Conférence

Accueil / événements / Conférence / VAINCRE LA DISCORDE. PAIX DE RELIGION ET COEXISTENCE RELIGIEUSE DANS L’EUROPE DU XVIE SIECLE
PARTAGER SUR:

VAINCRE LA DISCORDE. PAIX DE RELIGION ET COEXISTENCE RELIGIEUSE DANS L’EUROPE DU XVIE SIECLE

Date:26-Oct-2016 . De 18h30 à 20h00

Lieu:Amphithéâtre Robert de Sorbon

Contact:+971 (0)2 65 69 555 / communications@psuad.ac.ae [view map]

Auditoire:Ouvert au public

Cette conférence à deux voix s’interrogera sur les modalités de sortie des guerres de Religion et de pacification dans l’Europe du XVIe siècle, en particulier dans le Saint-Empire-Romain-Germanique et le royaume de France. Les questions de la coexistence religieuse et du vivre ensemble à cette époque reste une question d’actualité essentielle.

 

Pr. Dr. Denis CROUZET

La rupture de l’unité chrétienne entraîna à partir de la décennie 1520 une crise profonde qui se traduisit par des conversions mais aussi par des violences, des massacres et des guerres de religion. Il s’agira de s’intéresser aux modalités de sortie de l’affrontement, d’abord dans les cadres du Saint-Empire où Charles Quint, pourtant victorieux sur le plan militaire en 1547 et mystiquement attaché à l’unité de foi, doit concéder en 1555 la paix d’Augsbourg. Est donc instauré un régime de liberté religieuse mais elle est territorialisée. L’espace germanique devient ainsi une marqueterie religieuse, ce qui assure pourtant la paix jusqu’en 1618. Cette paix n’était pas une réconciliation pourtant car il était proclamé qu’aucun Etat ne pouvait contraindre par la force un autre Etat et les sujets de celui-ci à changer de religion.

Ensuite, un autre processus de pacification des tensions sera mis en valeur à travers le cas du royaume de France, qui connaît entre 1562 et 1598 une succession de 7 guerres : les catholiques se mobilisent pour exterminer dans le sang la dissidence calviniste qui est pour eux une hérésie dont Dieu exige la destruction. Les « huguenots » vouent leur combat à la destruction de l’Eglise romaine qui est à leurs yeux une nouvelle Babylone. Le pouvoir royal s’efforce, dès le mois de janvier 1562, de freiner le mouvement de conflictualisation en promulguant des édits  dont le  principe est différent de celui que Charles Quint dut  accepter : la  sortie de crise, par le truchement de concessions plus ou  moins  avantageuses ou restrictives selon les textes négociés, octroie la  liberté de conscience et de culte aux réformés : la  coexistence est  alors cohabitation : dans chaque province, chaque ville,  chaque village,  « ceux de la nouvelle religion » peuvent vivre leur foi  sous la  protection de l’autorité royale.

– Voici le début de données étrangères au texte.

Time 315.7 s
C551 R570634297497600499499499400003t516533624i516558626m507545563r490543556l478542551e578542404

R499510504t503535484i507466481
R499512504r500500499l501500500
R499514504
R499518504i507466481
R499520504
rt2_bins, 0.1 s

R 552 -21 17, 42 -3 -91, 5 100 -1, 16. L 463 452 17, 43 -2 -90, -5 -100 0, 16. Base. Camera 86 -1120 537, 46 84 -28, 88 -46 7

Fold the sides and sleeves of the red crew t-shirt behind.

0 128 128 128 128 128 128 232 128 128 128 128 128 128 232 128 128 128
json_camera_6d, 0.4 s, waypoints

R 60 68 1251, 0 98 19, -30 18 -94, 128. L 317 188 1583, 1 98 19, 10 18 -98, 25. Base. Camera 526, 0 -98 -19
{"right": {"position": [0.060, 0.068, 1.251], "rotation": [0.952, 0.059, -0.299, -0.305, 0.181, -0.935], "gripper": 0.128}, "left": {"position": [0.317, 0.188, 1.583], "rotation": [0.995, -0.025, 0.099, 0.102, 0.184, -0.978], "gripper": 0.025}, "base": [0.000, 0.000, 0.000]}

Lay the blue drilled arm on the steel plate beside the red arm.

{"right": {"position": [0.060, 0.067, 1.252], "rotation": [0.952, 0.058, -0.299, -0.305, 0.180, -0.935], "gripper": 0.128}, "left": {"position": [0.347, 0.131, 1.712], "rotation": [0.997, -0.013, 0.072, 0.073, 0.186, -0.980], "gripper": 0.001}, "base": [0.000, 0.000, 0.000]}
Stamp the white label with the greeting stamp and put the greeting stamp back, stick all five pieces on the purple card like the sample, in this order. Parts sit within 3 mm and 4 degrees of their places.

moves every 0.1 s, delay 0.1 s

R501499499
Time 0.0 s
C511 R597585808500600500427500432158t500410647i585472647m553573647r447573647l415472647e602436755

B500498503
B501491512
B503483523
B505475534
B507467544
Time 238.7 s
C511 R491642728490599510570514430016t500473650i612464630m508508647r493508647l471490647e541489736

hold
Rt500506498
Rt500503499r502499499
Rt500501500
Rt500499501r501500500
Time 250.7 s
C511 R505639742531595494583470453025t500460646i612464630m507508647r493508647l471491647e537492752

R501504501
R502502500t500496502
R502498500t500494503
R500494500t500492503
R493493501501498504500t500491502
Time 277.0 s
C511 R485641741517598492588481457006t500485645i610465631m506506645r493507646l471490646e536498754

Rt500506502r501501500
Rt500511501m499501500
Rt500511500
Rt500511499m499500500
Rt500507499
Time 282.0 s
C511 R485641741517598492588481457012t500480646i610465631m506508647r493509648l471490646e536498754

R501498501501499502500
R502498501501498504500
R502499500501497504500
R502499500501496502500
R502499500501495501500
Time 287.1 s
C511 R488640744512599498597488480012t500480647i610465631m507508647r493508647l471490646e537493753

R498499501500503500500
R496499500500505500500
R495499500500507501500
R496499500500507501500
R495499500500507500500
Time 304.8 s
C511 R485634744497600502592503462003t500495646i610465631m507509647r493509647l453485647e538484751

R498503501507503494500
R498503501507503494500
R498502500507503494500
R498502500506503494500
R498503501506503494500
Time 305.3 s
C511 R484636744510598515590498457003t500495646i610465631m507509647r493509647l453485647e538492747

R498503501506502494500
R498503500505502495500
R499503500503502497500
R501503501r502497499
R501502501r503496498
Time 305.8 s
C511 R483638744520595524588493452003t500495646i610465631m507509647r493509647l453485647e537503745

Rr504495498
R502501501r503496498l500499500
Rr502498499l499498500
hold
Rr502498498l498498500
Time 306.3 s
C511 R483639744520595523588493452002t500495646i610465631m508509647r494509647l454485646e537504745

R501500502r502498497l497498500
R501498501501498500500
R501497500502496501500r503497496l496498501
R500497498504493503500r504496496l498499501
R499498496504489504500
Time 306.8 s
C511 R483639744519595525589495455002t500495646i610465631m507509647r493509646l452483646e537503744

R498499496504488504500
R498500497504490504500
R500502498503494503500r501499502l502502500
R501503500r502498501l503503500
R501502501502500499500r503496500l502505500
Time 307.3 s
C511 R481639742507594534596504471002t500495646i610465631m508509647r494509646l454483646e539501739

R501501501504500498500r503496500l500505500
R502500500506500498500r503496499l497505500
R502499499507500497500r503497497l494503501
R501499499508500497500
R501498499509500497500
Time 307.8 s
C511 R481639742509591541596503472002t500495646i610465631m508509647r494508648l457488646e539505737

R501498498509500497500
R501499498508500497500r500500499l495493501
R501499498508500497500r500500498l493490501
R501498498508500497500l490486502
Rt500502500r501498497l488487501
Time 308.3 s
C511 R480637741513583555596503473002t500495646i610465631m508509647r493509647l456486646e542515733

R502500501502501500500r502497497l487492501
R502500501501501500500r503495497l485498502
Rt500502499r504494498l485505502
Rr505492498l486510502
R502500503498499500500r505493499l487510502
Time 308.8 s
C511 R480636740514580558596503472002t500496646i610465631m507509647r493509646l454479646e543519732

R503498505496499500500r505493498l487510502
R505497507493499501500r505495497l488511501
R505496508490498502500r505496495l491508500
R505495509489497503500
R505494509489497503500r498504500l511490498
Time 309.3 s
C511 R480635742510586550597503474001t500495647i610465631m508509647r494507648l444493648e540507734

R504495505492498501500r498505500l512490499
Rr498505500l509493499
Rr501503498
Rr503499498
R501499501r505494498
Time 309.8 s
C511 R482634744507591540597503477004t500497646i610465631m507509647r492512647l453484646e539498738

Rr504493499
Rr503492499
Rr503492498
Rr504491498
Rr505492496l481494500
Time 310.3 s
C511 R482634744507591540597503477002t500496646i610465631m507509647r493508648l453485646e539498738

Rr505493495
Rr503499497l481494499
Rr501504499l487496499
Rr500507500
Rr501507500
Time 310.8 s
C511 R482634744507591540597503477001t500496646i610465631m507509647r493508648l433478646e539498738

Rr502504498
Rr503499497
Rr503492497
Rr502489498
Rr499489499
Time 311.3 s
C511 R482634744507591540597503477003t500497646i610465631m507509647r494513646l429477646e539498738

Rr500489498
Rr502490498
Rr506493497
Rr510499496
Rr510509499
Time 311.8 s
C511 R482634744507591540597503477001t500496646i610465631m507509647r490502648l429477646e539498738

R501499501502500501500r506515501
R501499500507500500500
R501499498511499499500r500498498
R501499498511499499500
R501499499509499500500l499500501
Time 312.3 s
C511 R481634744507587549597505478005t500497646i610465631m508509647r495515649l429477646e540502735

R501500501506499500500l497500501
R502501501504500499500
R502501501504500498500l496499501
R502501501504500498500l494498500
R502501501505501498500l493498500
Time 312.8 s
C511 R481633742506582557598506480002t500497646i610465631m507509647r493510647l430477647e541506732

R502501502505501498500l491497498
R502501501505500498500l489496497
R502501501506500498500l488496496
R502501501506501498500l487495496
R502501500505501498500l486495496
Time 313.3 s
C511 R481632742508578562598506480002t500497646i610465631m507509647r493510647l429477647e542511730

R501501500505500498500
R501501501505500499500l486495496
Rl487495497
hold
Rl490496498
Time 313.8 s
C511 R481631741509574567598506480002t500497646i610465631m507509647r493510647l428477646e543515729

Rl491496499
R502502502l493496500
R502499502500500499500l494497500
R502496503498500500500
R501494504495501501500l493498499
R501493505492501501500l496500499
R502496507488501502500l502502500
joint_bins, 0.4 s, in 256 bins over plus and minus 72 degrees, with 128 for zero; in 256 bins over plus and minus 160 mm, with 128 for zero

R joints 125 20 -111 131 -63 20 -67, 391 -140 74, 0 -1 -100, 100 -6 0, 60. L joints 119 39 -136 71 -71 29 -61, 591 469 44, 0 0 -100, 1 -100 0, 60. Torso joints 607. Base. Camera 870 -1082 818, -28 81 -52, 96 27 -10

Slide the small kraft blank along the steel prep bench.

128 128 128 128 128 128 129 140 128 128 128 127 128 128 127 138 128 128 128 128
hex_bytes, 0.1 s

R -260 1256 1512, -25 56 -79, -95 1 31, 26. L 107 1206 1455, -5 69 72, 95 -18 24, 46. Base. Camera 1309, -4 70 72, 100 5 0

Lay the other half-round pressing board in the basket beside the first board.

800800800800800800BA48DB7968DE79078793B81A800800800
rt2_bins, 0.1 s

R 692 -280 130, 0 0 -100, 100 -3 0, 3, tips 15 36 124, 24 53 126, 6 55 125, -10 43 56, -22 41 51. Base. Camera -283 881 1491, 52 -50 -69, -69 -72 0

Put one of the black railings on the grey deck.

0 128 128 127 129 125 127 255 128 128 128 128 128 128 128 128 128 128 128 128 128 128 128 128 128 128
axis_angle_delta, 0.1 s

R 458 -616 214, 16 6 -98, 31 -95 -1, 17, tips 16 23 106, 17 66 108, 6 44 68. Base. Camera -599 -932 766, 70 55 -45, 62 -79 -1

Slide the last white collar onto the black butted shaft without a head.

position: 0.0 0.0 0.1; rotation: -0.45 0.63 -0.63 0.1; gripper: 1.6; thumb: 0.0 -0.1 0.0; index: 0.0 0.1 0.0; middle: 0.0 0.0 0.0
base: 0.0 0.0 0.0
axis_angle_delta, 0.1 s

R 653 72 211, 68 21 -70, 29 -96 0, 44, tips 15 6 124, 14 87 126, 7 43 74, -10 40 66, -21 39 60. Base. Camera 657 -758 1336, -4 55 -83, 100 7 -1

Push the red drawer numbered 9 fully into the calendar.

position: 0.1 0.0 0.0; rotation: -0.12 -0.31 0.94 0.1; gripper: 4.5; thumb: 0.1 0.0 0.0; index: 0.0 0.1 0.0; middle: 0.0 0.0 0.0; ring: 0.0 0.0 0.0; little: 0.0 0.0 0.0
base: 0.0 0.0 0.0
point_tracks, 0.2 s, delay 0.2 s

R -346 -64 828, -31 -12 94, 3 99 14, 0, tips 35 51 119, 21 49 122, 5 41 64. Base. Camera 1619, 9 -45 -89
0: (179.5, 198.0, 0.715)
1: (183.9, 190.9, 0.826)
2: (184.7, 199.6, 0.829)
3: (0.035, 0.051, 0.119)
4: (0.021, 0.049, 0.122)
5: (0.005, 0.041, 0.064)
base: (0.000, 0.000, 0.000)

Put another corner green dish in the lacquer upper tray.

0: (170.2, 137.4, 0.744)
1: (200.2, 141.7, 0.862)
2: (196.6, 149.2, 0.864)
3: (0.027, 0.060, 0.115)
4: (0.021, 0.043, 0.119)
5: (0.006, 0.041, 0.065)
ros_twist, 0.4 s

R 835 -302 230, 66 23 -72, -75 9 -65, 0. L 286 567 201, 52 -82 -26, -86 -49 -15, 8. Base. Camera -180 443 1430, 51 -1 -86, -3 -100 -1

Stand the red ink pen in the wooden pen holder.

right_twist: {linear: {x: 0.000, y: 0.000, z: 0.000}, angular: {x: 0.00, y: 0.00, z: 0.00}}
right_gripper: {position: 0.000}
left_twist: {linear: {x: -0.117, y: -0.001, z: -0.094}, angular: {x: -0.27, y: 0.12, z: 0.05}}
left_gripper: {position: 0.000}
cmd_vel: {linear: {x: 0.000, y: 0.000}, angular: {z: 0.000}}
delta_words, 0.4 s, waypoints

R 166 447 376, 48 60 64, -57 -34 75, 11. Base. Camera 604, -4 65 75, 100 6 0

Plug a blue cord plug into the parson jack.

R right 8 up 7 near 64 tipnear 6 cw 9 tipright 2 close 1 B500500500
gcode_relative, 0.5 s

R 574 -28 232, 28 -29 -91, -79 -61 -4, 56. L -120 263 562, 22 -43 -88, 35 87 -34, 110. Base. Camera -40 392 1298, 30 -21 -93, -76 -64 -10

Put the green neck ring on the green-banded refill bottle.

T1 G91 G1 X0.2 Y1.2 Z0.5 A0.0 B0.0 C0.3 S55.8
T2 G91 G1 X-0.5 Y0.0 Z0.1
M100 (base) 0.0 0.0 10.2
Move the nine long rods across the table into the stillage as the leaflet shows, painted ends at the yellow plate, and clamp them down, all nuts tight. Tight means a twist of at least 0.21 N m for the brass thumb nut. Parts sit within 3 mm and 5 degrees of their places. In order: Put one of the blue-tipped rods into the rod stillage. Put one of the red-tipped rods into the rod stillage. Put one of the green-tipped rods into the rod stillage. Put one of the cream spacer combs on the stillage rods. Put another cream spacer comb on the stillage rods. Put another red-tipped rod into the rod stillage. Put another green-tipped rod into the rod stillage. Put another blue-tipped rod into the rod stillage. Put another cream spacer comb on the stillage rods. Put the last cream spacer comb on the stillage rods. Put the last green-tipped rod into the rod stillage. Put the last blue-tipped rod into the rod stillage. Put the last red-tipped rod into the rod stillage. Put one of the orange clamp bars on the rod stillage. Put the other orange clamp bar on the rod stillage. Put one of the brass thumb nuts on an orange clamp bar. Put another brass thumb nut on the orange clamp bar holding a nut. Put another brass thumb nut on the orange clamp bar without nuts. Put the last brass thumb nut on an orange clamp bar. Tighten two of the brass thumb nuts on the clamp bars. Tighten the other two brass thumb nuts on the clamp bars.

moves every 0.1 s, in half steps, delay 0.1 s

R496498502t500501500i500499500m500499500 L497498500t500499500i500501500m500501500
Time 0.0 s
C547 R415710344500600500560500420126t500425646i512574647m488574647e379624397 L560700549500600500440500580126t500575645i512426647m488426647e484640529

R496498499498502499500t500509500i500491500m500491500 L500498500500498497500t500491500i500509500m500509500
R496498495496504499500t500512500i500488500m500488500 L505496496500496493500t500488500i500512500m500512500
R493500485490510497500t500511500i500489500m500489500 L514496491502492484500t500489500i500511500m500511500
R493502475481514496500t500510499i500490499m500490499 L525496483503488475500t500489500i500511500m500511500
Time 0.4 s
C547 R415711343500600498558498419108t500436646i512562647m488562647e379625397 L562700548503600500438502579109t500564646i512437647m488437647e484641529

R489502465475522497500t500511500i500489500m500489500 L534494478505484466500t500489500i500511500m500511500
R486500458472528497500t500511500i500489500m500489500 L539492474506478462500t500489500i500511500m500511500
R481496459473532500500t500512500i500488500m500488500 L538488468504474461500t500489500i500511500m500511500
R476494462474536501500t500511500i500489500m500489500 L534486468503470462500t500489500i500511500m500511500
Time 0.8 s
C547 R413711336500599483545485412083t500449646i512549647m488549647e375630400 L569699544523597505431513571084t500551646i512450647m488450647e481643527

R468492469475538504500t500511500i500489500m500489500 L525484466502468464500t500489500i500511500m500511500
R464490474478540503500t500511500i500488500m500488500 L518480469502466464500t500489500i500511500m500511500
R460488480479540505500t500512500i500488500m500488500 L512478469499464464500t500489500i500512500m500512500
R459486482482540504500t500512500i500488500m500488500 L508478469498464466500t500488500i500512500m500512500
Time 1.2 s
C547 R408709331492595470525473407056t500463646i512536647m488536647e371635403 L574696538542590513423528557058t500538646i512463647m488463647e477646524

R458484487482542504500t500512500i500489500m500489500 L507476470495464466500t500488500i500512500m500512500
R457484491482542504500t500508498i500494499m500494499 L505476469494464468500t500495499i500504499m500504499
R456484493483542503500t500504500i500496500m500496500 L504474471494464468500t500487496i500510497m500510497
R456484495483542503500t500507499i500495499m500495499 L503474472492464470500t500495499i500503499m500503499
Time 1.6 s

Il s’agit d’une grande mutation qui mit près de quarante années à être acceptée par les protagonistes, avec la promulgation en 1598 de l’édit de Nantes.

Parler de « modernité » est toujours problématique, mais la voie française de neutralisation des antagonismes religieux n’est pas sans paraître, même si elle est remise en cause en 1685 par la révocation décidée par Louis XIV, un jalon dans l’émergence du concept moderne de liberté fondée sur l’acception du vivre avec l’autre.

 

Dr. Clarisse ROCHE

La nécessité d’apporter une réponse juridique à la déchirure religieuse qui marque un long XVIe siècle européen s’est peu à peu imposée dans l’Empire puis en France face à l’incapacité des théologiens à régler leurs différends. Au religieux était finalement apportée une réponse juridique par le biais de la Paix d’Augsbourg (1555). Les promoteurs de l’unité chrétienne ne cessèrent cependant jusqu’à la fin du siècle de réfléchir aux fondements sur lesquels les Chrétiens pouvaient encore s’entendre et se réconcilier. Sous l’influence conjuguée d’Erasme mais également de la menace turque qui planait sur la Hongrie toute proche, Vienne devint l’un des centres d’une « voie moyenne » religieuse entre les Eglises confessionnelles en train de s’établir, un laboratoire où, en pratique, en action mais aussi en omission, on essaya de sauver l’unité religieuse, derrière l’Empereur, grâce à la Parole de Dieu.

 

La conférence se tiendra en français.